On Tue, Apr 22, 2025 at 09:31:14AM +0200, Christian Brauner wrote:
> On Mon, Apr 21, 2025 at 05:29:47PM +0100, Al Viro wrote:
> > On Mon, Apr 21, 2025 at 09:56:20AM +0200, Christian Brauner wrote:
> > > On Mon, Apr 21, 2025 at 04:35:09AM +0100, Al Viro wrote:
> > > > Not since 8f2918898eb5 "new helpers: vfs_create_mount(), fc_mount()"
> > > > back in 2018.  Get rid of the dead checks...
> > > >     
> > > > Signed-off-by: Al Viro <viro@zeniv.linux.org.uk>
> > > > ---
> > > 
> > > Good idea. Fwiw, I've put this into vfs-6.16.mount with some other minor
> > > stuff. If you're keeping it yourself let me know.
> > 
> > Not sure...  I'm going through documenting the struct mount lifecycle/locking/etc.
> > and it already looks like there will be more patches, but then some are going
> > to be #fixes fodder.
> > 
> > Example caught just a couple of minutes ago: do_lock_mount()
> >                 if (beneath) {
> >                         m = real_mount(mnt);
> >                         read_seqlock_excl(&mount_lock);
> >                         dentry = dget(m->mnt_mountpoint);
> >                         read_sequnlock_excl(&mount_lock);
> >                 } else {
> >                         dentry = path->dentry;
> >                 }
> > 
> >                 inode_lock(dentry->d_inode);
> > What's to prevent the 'beneath' case from getting mnt mount --move'd
> > away *AND* the ex-parent from getting unmounted while we are blocked
> > in inode_lock?  At this point we are not holding any locks whatsoever
> > (and all mount-related locks nest inside inode_lock(), so we couldn't
> > hold them there anyway).
> > 
> > Hit that race and watch a very unhappy umount...
> 
> If it gets unmounted or moved we immediately detect this in the next line:
> 
> if (beneath && (!is_mounted(mnt) || m->mnt_mountpoint != dentry)) {

Sure, we would - *AFTER* we get through that inode_lock().
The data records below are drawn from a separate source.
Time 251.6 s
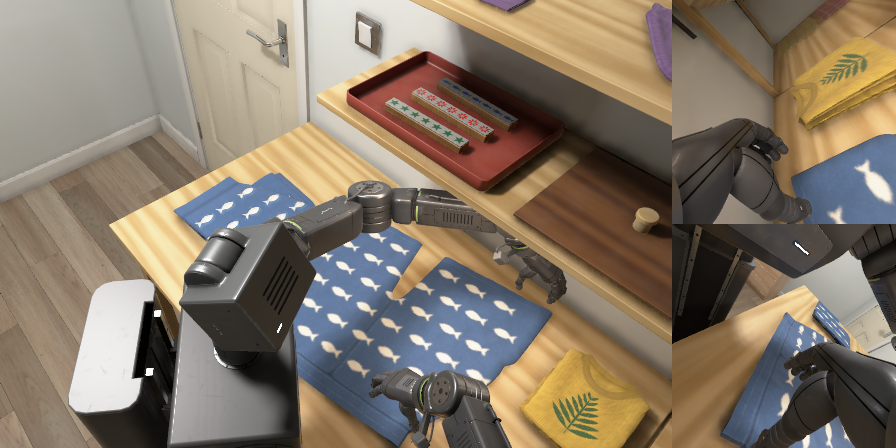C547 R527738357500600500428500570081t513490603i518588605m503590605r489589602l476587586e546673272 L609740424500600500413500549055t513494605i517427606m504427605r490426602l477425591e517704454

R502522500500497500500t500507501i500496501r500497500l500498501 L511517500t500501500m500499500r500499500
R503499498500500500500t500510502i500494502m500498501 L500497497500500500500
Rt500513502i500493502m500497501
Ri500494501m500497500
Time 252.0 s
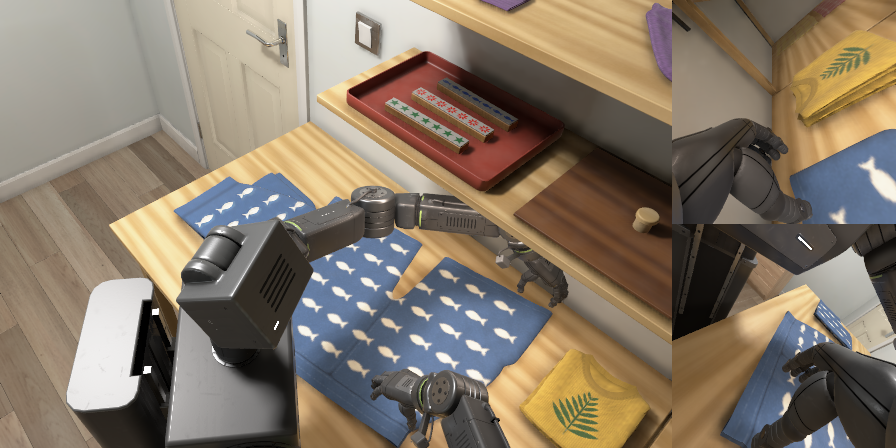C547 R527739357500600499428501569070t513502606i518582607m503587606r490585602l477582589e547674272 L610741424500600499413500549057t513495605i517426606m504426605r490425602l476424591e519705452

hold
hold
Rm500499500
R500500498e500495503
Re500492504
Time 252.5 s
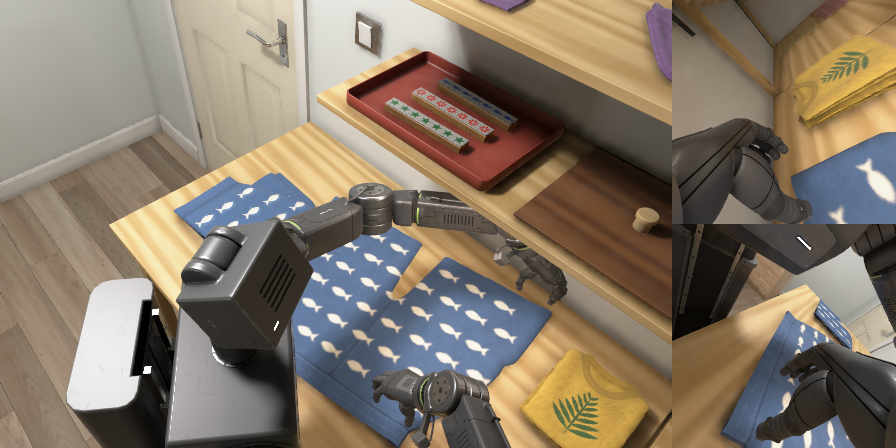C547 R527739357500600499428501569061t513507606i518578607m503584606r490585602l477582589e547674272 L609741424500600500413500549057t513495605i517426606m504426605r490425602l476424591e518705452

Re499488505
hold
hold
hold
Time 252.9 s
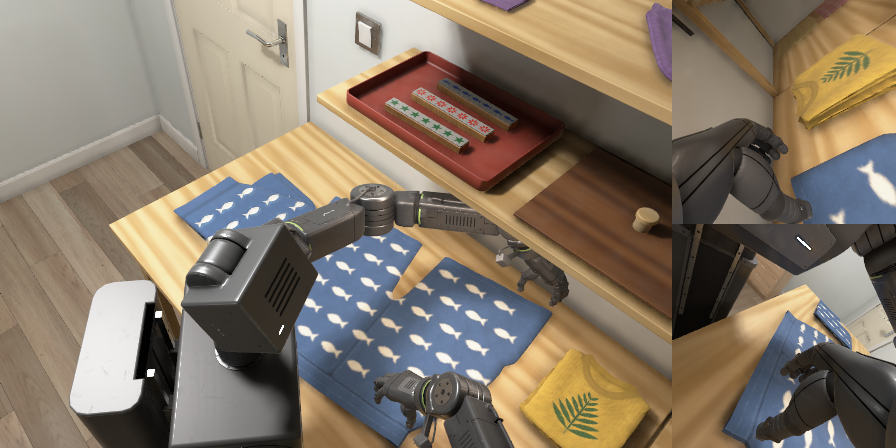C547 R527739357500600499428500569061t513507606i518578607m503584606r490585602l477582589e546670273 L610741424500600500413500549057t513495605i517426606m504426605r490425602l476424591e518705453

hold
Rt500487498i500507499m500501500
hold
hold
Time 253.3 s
Consider the following setup:

mkdir foo
mkdir bar
mkdir splat
mount -t tmpfs none foo		# mount 1
mount -t tmpfs none bar		# mount 2
mkdir bar/baz
mount -t tmpfs none bar/baz	# mount 3

then

A: move_mount(AT_FDCWD, "foo", AT_FDCWD, "bar/baz", MOVE_MOUNT_BENEATH)
gets to do_move_mount() and into do_lock_mount() called by it.

path->mnt points to mount 3, path->dentry - to its root.  Both are pinned.
do_lock_mount() goes into the first iteration of loop.  beneath is true,
so it picks dentry - that of #3 mountpoint, i.e. "/baz" on #2 tmpfs instance.
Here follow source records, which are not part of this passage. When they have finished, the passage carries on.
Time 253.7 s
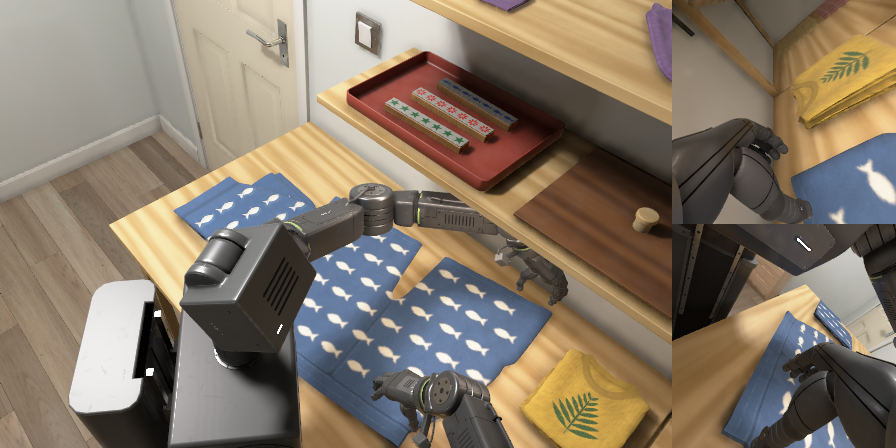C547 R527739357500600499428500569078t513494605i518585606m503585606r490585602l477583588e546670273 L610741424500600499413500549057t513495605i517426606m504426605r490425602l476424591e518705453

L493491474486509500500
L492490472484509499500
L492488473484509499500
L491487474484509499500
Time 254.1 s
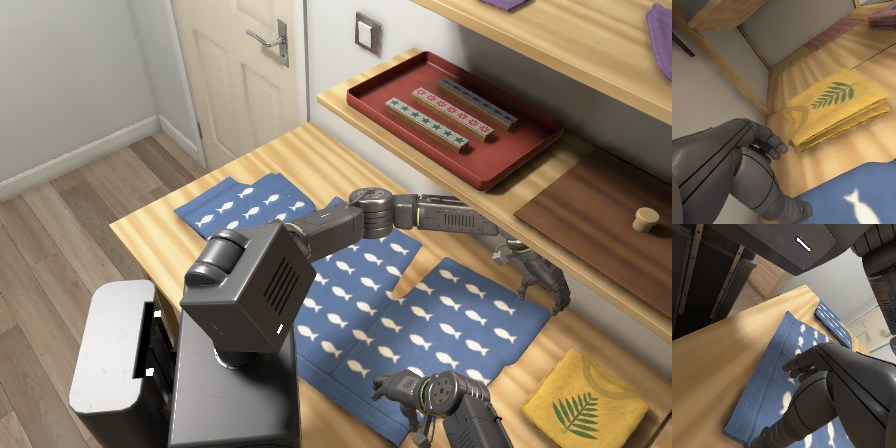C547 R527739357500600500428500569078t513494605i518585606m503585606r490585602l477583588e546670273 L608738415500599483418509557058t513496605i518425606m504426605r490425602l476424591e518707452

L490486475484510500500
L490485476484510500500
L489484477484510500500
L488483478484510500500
At that point refcount of that dentry is 3 - one from being a positive on
tmpfs, one from being a mountpoint and one more just grabbed by do_lock_mount().

Now we enter inode_lock(dentry->d_inode).  Note that at that point A is not
holding any locks.  Suppose it gets preempted at this moment for whatever reason.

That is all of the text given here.